While three stages of the combustion air supply portions 12-1 to 12-3 are disposed at intervals in the height direction of the reheat furnace 108 in the reheat boiler 10B according to the present embodiment, the present invention is not limited thereto. Three or more stages of such air supply portions 12 may be provided.

With the reheat boilers 10A and 10B according to the present invention, by supplying a part 11b of the combustion air into the reheat furnace 108 from the position(s) opposite to the reheat burner 107 in the reheat furnace 108, the flow patterns of the combustion gas are changed, whereby temperature unevenness of the combustion gas on the outlet side of the reheat furnace 108 can be reduced. Therefore, they are applicable for marine boilers; however, the present invention is not limited thereto.
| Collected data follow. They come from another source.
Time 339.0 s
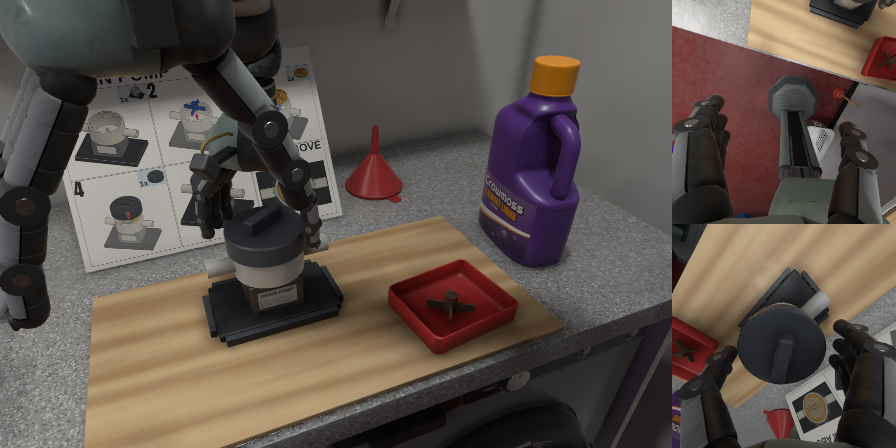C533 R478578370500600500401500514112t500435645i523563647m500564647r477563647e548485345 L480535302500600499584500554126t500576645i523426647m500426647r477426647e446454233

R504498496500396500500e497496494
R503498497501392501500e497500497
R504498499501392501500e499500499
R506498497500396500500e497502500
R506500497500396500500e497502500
As described above, the reheat boilers and methods for adjusting the temperature of gas output from a reheat boiler according to the present invention can change the flow patterns of combustion gas by supplying a part of combustion air into a reheat furnace through at least one combustion air supply portion disposed at intervals in the height direction of the reheat furnace and at position(s) opposite to a reheat burner in the reheat furnace. Therefore, they are applicable for marine reheat boilers intended to reduce temperature unevenness of the combustion gas on the outlet side of the reheat furnace.